Offenbar hat es sich unter den illegalen Migranten rumgesprochen dass es sich zahlt wenn man keine Papiere hat,also werfen sie die gleich weg....dann muss Deutschland sie behalten und unterstuetzen. Die Hansestadt Hamburg wies einen Liberianer aus,bei der Ankunft in seiner Heimat behauptete er dass er von Togo stammt- also schickte man ihn zurueck nach Deutschland wo er natuerlich dem Staat auf der Tasche liegen wird. Sicherlich ist das kein Einzelfall . Ich kann nicht sehen warum Deutschland die Buerger anderer Laender ernaehren soll.
Hi @ll
Die lösung für dieses Problem wäre sehr einfach.
Wer keine gültigen Papiere vorweisen kann, bekommt automatisch kein Bleiberecht und wird mit Lebensmittelgutscheinen versorgt.
Desweiteren darf er einen Kreis eben nicht verlassen.

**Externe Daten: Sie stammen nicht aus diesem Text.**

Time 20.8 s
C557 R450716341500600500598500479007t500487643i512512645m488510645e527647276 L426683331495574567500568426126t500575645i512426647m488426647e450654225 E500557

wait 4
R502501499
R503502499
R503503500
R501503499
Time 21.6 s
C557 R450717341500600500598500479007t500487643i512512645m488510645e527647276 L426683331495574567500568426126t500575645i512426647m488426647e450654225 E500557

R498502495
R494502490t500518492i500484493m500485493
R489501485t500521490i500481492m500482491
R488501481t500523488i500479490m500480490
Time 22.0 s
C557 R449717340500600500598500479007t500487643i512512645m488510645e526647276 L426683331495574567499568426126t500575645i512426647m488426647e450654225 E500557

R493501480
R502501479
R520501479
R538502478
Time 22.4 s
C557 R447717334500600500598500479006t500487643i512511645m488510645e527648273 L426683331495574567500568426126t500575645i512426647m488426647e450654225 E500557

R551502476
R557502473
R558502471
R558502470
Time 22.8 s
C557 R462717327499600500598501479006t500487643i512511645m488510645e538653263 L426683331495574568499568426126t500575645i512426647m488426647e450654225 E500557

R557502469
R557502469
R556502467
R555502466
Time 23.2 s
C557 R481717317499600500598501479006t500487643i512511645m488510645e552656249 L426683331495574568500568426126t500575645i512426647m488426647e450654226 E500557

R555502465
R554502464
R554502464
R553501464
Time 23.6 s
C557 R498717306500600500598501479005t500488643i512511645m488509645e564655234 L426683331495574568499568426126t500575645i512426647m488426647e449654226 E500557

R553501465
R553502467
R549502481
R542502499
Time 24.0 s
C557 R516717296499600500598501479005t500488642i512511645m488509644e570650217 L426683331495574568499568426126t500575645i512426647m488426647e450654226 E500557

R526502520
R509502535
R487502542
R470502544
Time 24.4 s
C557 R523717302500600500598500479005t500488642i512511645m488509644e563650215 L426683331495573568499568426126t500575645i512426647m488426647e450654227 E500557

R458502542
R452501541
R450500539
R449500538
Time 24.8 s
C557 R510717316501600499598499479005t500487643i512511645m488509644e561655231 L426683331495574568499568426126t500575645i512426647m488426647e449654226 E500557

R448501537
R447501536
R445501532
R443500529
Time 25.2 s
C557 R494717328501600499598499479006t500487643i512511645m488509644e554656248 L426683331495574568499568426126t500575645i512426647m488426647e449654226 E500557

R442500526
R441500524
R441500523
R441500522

Es darf nicht belohnt werden zu lügen.
Gruss
Rene
Nicht nur, dass menschen , die seit jahren mit einer duldung leben, nie genau wissen, ob auf dem amt, das sie regelmäßig besuchen müssen, vielleicht gerade ihre abschiebung beschloessen wurde, was nicht gerade ein motivationsfaktor für all das, was von ihnen erwartet wird darstellt, viel mehr ist es so, das ein duldungspapier ein absolutes hinderniss für eine mögliche soziale und ökonmische integeration darstellt, sei es (auf dem arbeitsmarkt) als gleichwertig anerkannt zu werden oder sich frei zu bewegen. erst der Pass ist die Eintrittskarte für die sozio-öknomische Integration. Ohne ökonmoische Integration aber keinen Pass. Das ist sich im Kreis drehender Irrsinn
Ich denke dass viele sogenannte Geduldete jetzt schon von der Sozialkasse leben,wenn sie sich einen Arbeitsplatz ergattern koennen wuerde die Kasse vielleicht ein wenig entlastet.Allerdings habe ich Zweifel dass es so kommen wird denn in Zeiten wo viele gut ausgebildete Deutsche keine Arbeit finden und ihr Glueck im Ausland suchen,werden Geduldete hoechstens Arbeitsplaetze finden wo es so niedrige Loehne gibt dass sie zusaetzlichen Unterhalt vom Staat erhalten muessen.Es wird nichts aendern an der Belastung der Sozialkassen,im Gegenteil.